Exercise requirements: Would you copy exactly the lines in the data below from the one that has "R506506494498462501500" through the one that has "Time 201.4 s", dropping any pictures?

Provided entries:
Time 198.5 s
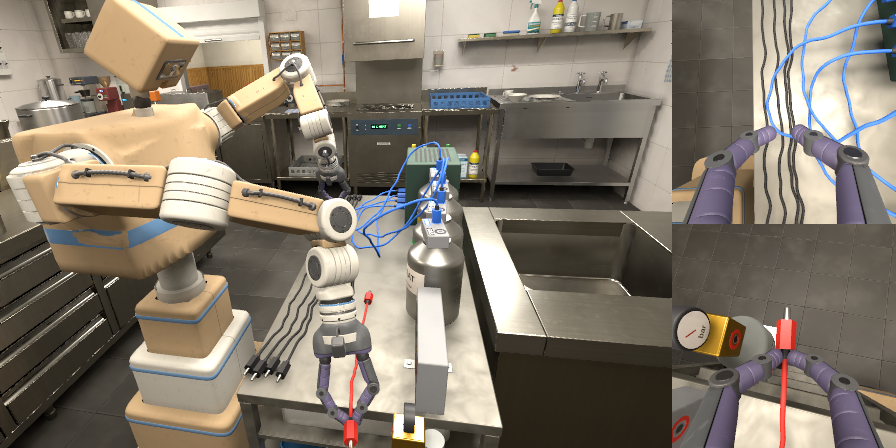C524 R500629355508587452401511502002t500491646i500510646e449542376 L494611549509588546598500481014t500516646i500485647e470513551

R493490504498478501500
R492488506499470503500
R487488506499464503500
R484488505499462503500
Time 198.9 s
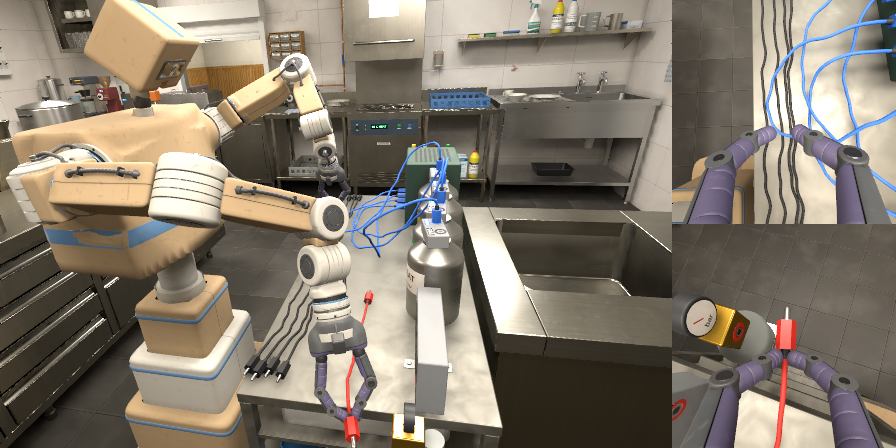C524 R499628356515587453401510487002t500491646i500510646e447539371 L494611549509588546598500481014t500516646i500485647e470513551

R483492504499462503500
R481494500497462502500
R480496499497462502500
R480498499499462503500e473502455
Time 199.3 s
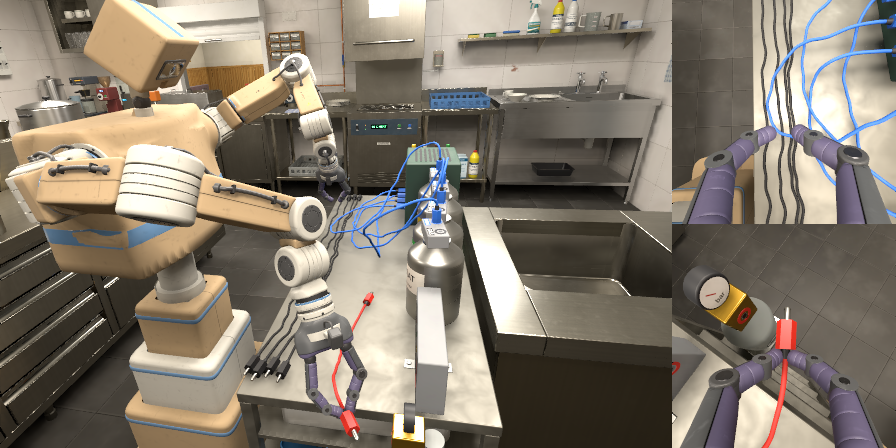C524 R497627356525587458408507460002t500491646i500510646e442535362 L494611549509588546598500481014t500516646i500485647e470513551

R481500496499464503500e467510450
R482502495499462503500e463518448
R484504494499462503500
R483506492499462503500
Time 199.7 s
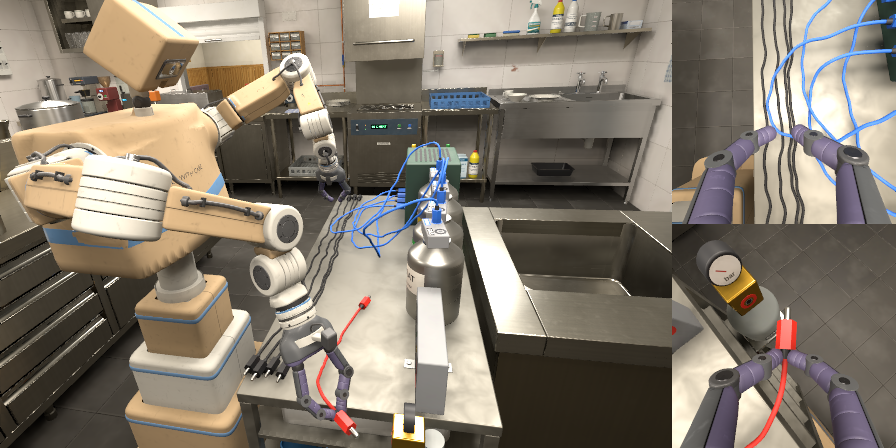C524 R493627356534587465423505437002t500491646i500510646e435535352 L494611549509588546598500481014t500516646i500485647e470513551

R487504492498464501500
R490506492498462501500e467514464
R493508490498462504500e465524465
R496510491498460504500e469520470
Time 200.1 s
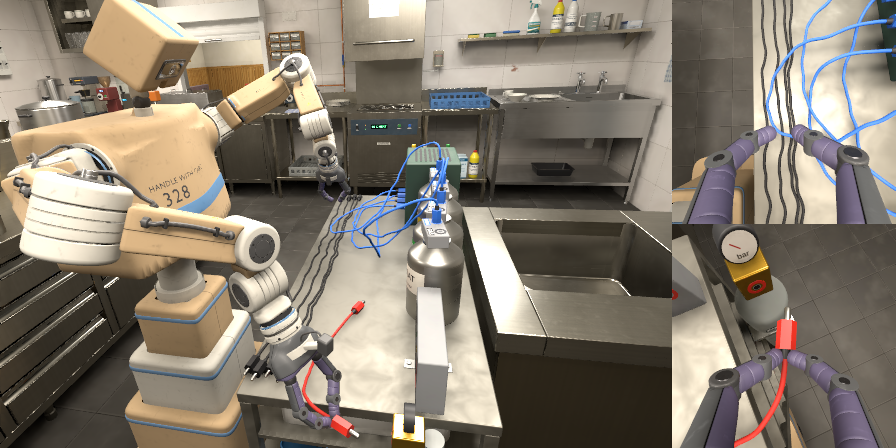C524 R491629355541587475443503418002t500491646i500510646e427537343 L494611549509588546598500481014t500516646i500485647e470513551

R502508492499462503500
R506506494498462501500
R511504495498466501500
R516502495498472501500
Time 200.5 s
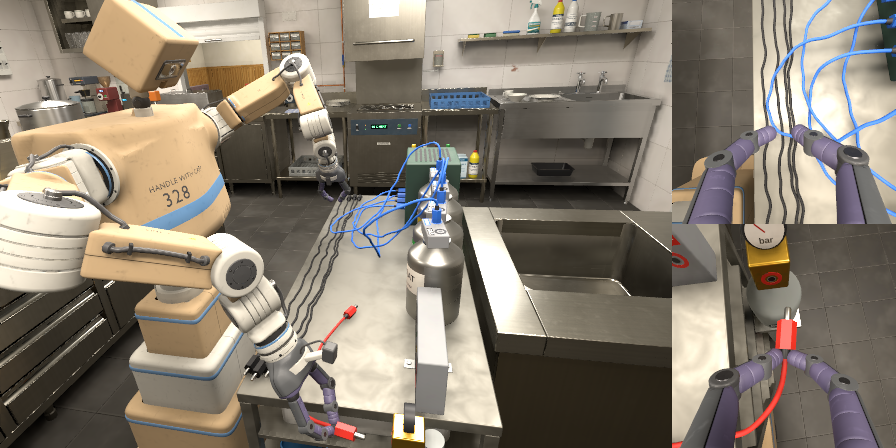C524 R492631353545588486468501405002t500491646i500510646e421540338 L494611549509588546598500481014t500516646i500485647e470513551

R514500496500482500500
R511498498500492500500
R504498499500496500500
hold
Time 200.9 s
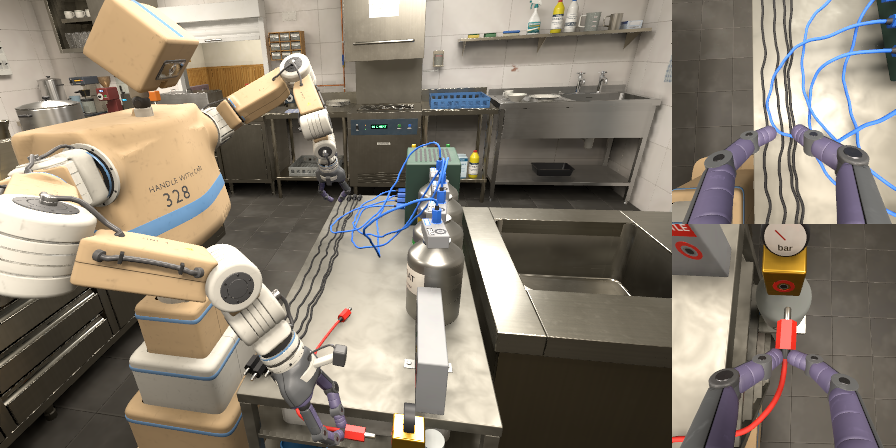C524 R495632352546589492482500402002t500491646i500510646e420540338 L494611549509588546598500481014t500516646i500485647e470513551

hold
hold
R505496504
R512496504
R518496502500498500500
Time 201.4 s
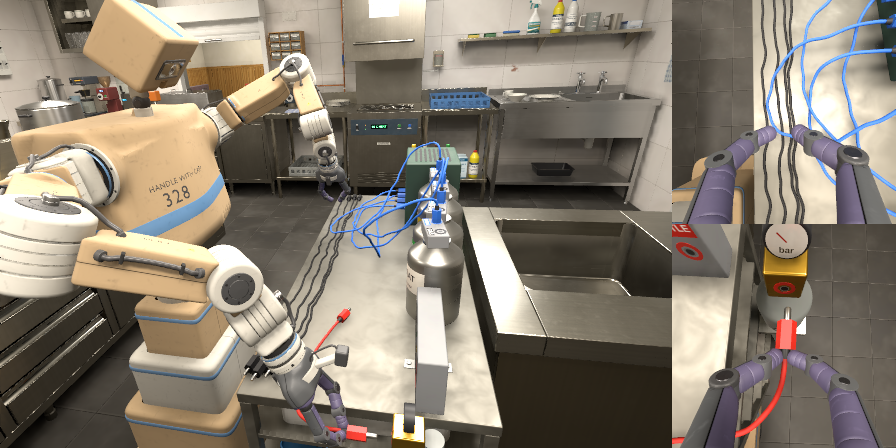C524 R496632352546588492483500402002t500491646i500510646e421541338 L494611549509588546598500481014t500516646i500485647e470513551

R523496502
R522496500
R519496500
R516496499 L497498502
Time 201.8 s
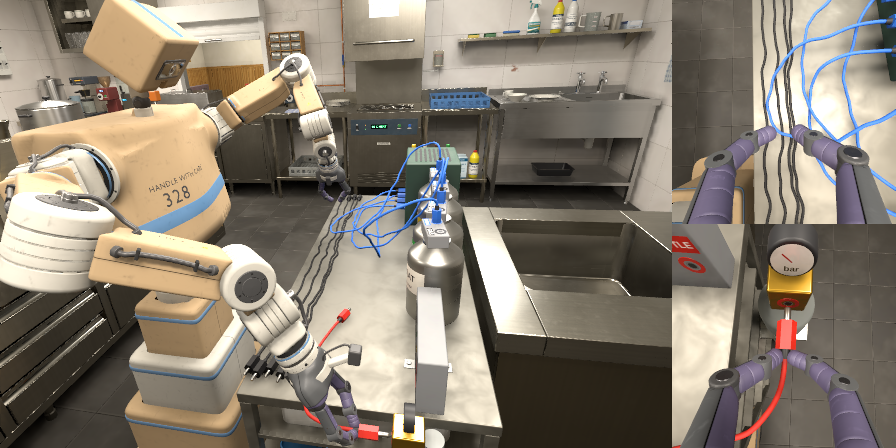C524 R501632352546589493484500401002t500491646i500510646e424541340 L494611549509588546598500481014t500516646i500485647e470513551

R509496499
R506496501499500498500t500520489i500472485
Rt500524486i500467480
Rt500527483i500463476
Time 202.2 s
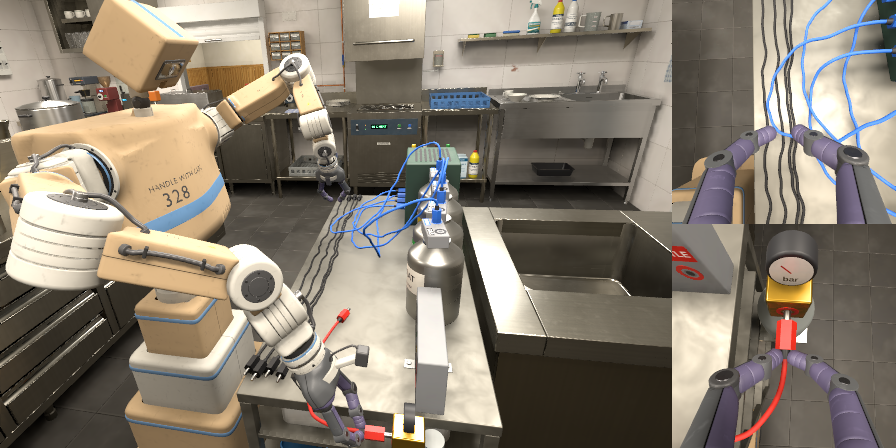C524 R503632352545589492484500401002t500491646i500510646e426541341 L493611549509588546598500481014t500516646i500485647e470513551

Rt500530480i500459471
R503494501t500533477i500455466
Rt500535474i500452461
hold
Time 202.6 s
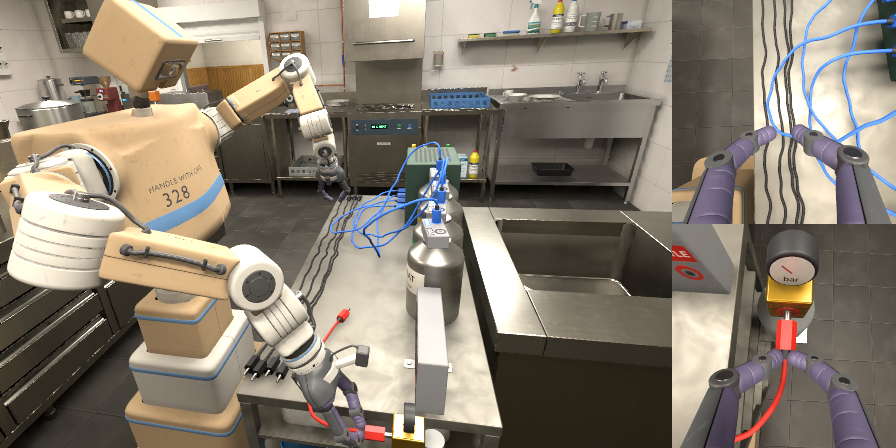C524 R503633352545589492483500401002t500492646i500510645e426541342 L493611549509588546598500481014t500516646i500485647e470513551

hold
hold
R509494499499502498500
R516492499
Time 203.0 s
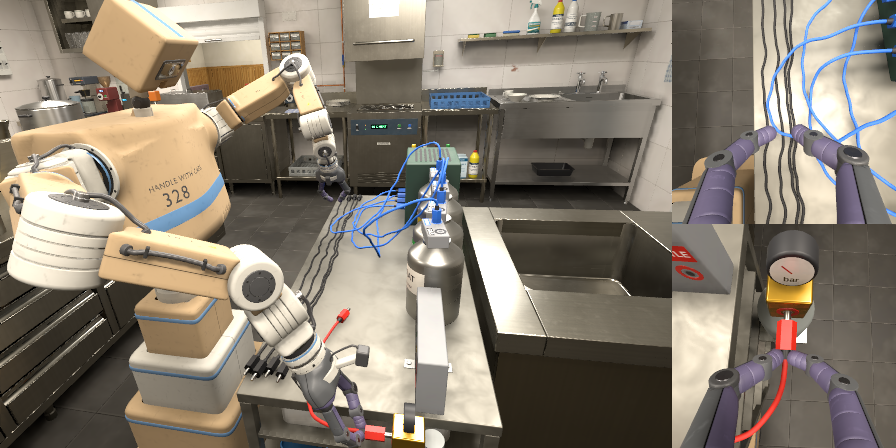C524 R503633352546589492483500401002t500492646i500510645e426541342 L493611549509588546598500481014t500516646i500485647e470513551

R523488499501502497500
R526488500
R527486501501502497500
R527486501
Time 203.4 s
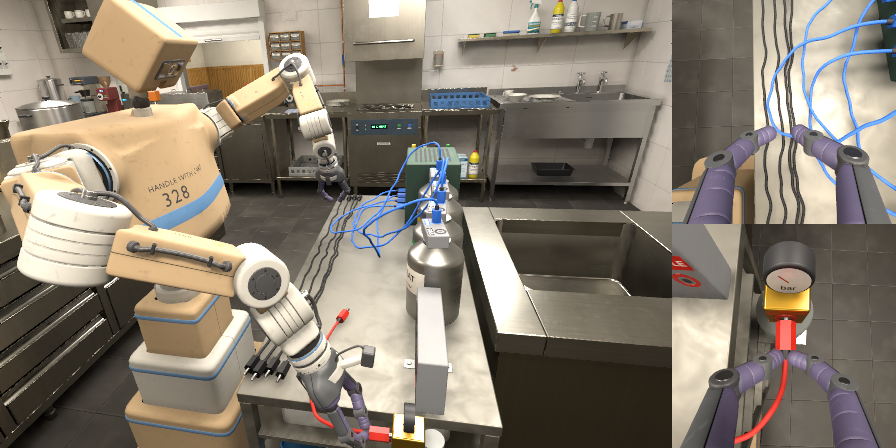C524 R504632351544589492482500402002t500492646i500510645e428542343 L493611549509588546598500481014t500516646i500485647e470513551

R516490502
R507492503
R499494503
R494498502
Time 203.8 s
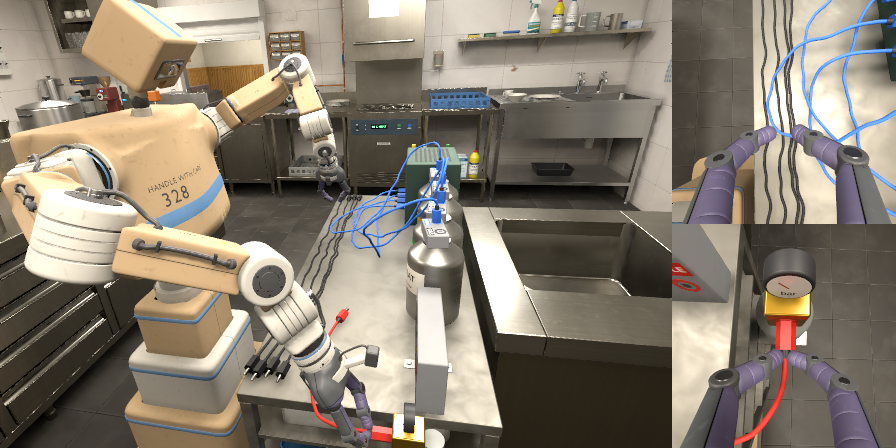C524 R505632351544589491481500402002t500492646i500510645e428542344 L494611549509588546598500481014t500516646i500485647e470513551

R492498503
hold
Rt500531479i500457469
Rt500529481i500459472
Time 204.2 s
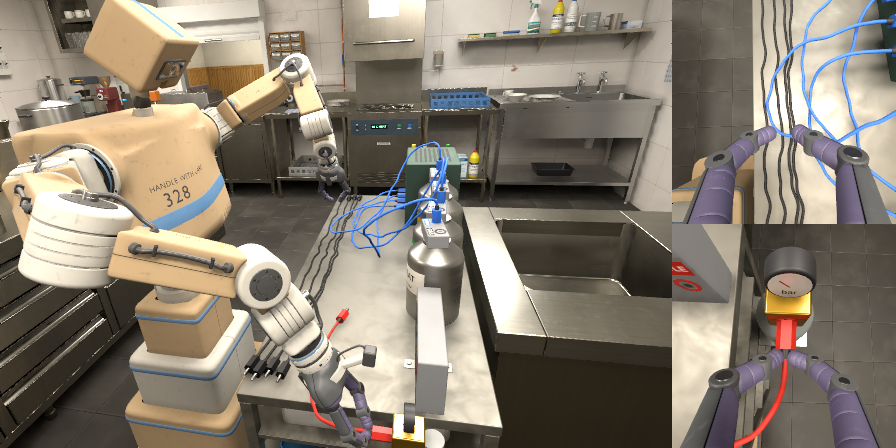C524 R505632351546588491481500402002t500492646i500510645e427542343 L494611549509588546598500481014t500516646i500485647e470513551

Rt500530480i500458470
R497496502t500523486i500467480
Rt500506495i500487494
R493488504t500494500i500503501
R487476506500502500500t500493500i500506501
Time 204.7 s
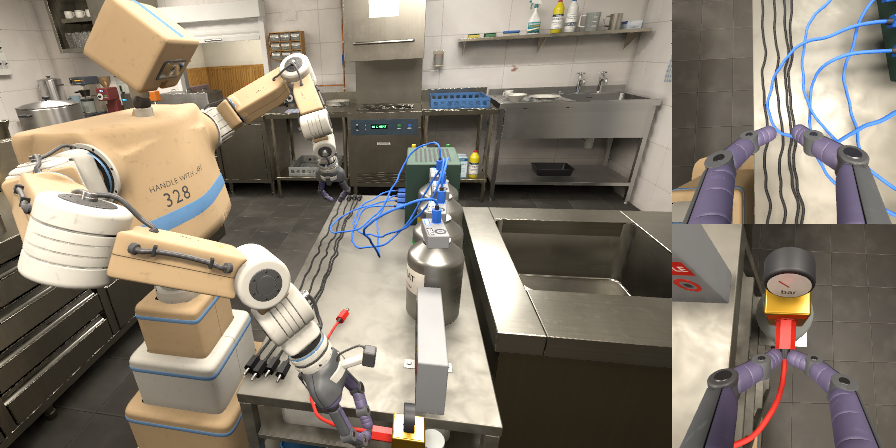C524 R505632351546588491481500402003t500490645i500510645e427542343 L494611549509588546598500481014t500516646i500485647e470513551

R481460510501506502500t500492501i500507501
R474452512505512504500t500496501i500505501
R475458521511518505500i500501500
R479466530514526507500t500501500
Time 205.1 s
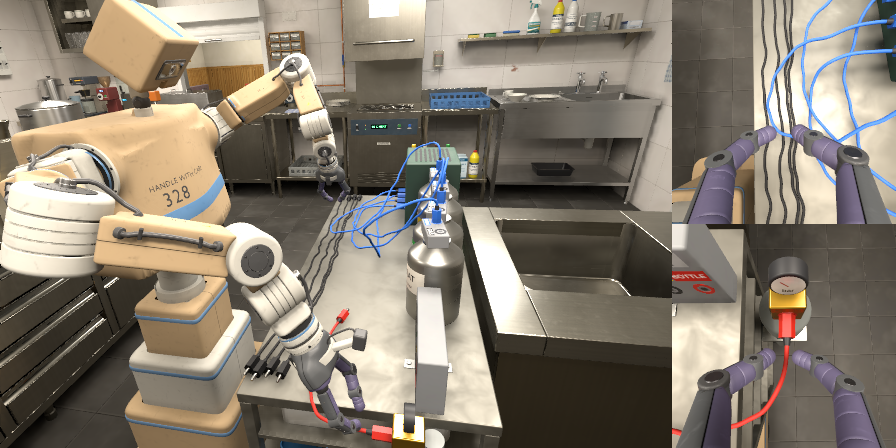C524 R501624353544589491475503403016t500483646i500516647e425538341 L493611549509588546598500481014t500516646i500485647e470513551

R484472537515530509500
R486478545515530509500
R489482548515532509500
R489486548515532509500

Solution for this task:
R506506494498462501500
R511504495498466501500
R516502495498472501500
Time 200.5 s
C524 R492631353545588486468501405002t500491646i500510646e421540338 L494611549509588546598500481014t500516646i500485647e470513551

R514500496500482500500
R511498498500492500500
R504498499500496500500
hold
Time 200.9 s
C524 R495632352546589492482500402002t500491646i500510646e420540338 L494611549509588546598500481014t500516646i500485647e470513551

hold
hold
R505496504
R512496504
R518496502500498500500
Time 201.4 s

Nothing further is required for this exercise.